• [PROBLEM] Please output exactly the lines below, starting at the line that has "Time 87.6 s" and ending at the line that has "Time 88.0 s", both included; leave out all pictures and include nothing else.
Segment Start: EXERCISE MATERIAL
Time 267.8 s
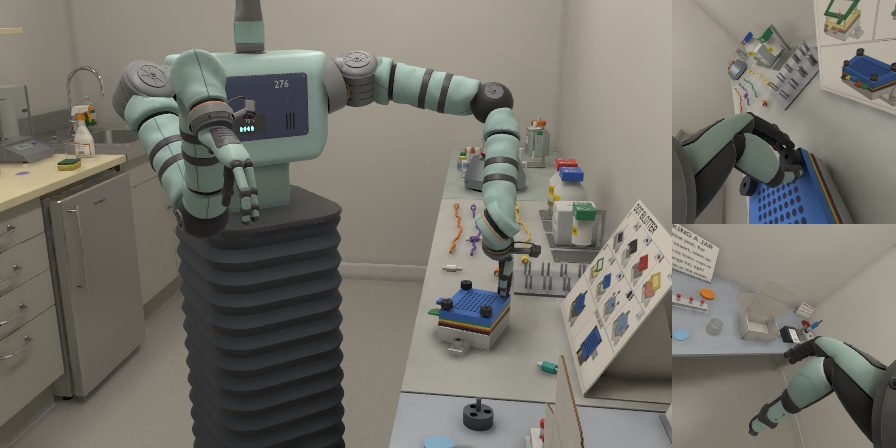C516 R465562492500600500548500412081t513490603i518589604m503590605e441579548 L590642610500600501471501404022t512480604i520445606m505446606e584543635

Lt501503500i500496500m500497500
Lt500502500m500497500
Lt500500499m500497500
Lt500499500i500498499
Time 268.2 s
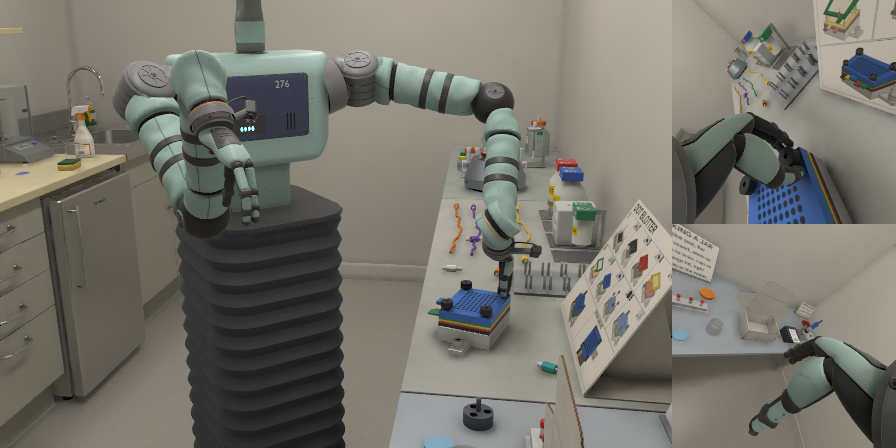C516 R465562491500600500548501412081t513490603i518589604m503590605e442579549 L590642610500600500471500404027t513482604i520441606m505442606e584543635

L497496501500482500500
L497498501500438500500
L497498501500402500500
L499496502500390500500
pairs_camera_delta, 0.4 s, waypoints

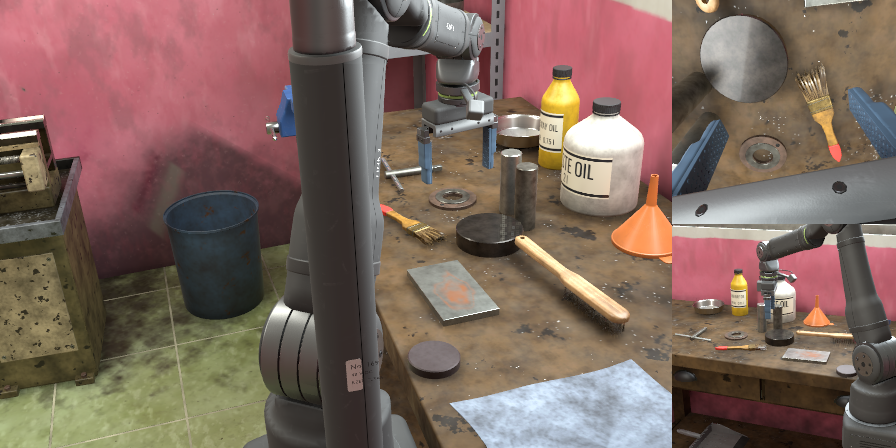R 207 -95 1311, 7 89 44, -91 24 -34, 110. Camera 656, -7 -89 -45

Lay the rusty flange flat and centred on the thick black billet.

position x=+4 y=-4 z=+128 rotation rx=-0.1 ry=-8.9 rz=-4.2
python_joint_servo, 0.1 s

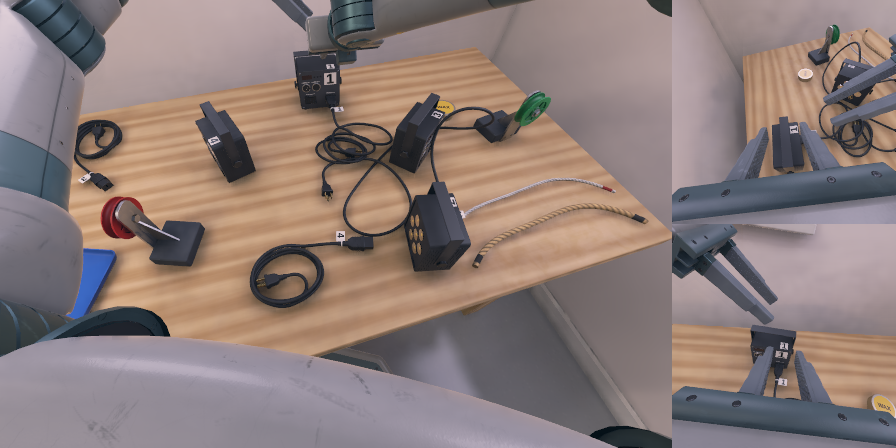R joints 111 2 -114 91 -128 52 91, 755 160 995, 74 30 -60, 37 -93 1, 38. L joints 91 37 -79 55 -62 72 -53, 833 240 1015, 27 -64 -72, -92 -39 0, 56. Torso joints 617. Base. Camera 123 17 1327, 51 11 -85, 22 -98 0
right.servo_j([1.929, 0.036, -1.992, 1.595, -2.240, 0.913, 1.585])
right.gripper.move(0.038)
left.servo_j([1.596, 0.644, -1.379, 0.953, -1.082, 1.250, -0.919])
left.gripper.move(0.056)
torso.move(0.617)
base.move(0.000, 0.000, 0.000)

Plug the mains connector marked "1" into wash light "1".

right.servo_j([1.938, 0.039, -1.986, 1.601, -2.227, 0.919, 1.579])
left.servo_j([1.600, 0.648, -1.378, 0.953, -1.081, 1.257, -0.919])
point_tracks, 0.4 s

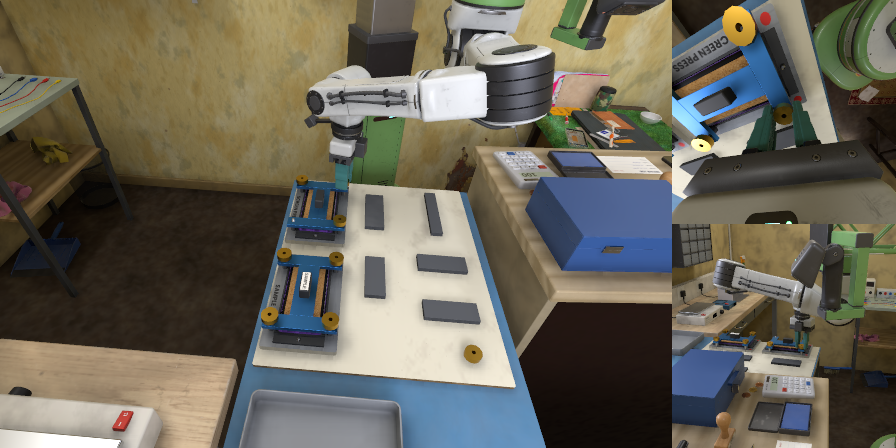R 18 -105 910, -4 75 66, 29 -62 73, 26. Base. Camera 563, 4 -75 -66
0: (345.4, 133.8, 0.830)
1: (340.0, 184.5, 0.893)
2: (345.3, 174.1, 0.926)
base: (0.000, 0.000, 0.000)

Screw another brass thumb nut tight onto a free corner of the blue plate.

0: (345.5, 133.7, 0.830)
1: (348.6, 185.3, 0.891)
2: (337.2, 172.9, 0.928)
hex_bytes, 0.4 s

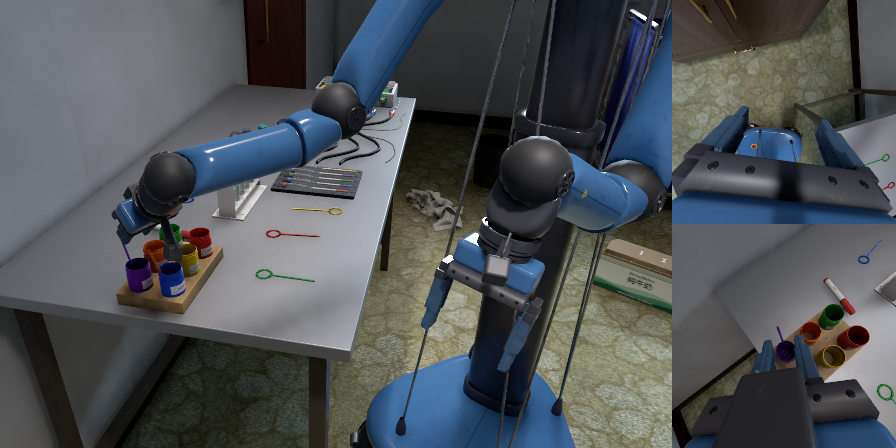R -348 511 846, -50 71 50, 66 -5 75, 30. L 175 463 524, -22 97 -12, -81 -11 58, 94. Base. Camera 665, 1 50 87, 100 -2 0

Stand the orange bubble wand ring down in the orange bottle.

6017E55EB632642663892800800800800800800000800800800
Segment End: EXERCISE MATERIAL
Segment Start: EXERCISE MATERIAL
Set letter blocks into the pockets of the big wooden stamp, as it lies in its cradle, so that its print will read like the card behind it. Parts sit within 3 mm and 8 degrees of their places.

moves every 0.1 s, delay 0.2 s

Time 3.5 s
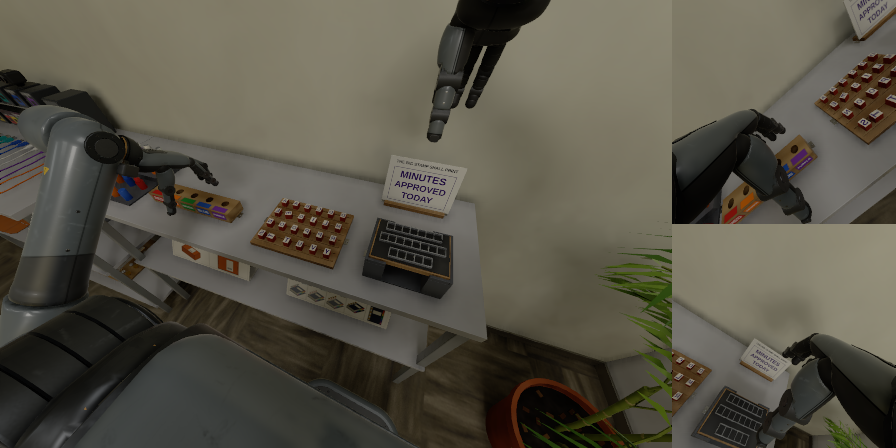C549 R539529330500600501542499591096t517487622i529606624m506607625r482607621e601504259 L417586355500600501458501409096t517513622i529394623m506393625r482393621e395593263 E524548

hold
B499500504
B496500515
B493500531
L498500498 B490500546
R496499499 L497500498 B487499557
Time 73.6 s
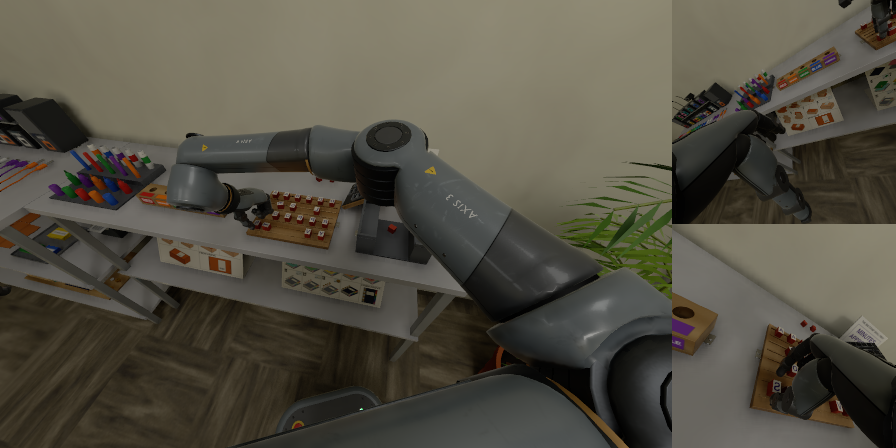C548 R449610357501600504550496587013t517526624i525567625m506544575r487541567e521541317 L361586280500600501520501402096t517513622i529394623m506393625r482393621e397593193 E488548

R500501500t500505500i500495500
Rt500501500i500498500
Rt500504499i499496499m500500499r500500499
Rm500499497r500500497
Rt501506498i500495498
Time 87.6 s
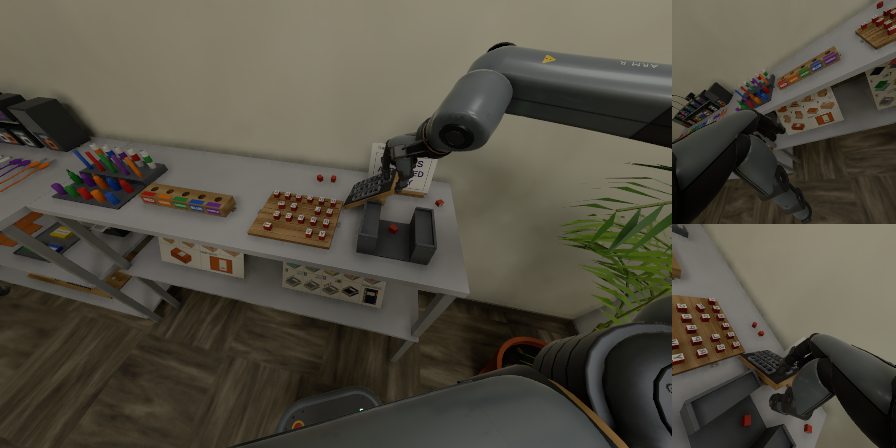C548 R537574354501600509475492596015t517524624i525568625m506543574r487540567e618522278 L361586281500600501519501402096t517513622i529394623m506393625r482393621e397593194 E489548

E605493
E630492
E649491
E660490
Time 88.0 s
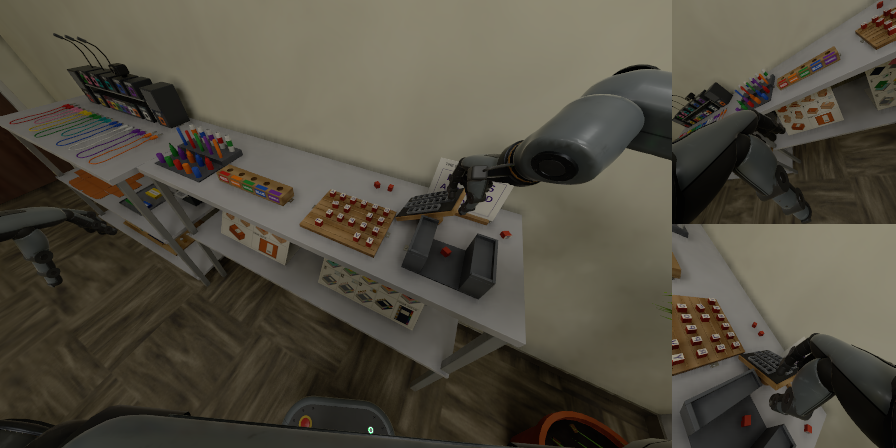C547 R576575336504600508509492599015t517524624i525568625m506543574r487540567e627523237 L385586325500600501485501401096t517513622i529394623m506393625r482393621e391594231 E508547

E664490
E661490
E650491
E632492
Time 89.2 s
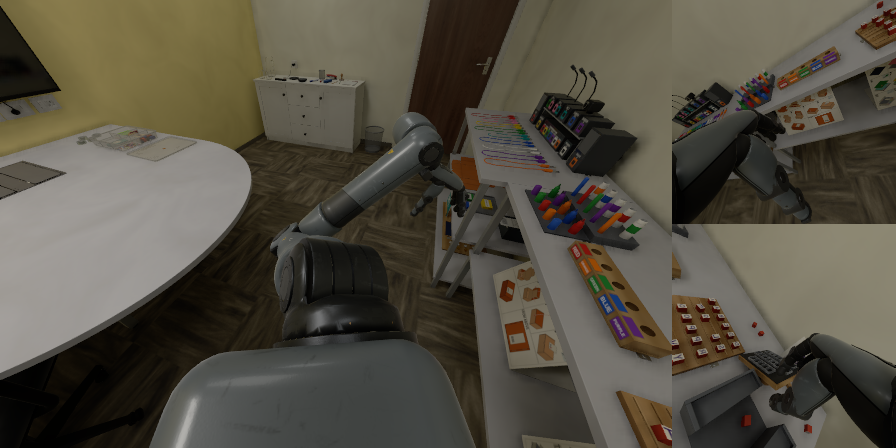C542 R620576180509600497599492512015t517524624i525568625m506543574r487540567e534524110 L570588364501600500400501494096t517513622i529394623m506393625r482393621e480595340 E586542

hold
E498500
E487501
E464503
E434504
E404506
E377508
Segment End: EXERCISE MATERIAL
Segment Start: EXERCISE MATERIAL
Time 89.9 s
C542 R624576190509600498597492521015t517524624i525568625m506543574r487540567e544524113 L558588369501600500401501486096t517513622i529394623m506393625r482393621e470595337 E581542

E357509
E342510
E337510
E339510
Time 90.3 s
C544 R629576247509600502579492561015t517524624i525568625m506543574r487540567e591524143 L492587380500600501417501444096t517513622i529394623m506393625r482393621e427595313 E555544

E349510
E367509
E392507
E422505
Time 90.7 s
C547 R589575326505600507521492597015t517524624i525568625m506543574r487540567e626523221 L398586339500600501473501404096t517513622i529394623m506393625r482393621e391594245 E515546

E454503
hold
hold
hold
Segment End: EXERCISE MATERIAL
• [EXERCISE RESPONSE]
Time 87.6 s
C548 R537574354501600509475492596015t517524624i525568625m506543574r487540567e618522278 L361586281500600501519501402096t517513622i529394623m506393625r482393621e397593194 E489548

E605493
E630492
E649491
E660490
Time 88.0 s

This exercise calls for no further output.